For most NZ households, a 4 to 6 kWp array (10 to 16 panels) hits the optimal trade-off between cost and yield. Larger systems push more exports at a low buy-back rate; smaller systems leave money on the table during summer. The right size is the smallest array that covers your daytime consumption when fully self-consumed, plus a 30 percent buffer for cloudy days. EV households or homes with a pool can justify 6 to 8 kWp; single-occupant flats often only need 3 kWp.

Yes. Every NZ rooftop solar installation must be certified by the local distribution network (Vector, Wellington Electricity, Aurora, Orion and others) before it can export. The certification (typically called an "ICP connection consent" or "embedded generation application") is handled by the installer and costs $200 to $400. Once approved, exports flow automatically and the retailer credits the buy-back rate on the next bill. There is no national export cap in 2026; some distribution networks limit export capacity to 5 to 10 kW per residential connection.

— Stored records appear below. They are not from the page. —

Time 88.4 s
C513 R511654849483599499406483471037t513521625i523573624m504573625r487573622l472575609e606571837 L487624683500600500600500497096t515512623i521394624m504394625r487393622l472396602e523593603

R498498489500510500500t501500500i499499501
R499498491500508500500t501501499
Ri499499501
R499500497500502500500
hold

Yes, but at 10 to 25 percent of peak output. Modern monocrystalline panels produce useful power under diffuse light, including overcast Wellington or Auckland winter days. Heavy rain actually improves output briefly by cleaning soiled panels. Snow on the panels (Queenstown, Wanaka, Mt Hutt) blocks output completely until it slides off; tilt of 25 degrees or steeper helps. Average annual output factors in all of these conditions; the per-day variance is high but the annual figure is highly reliable year-on-year.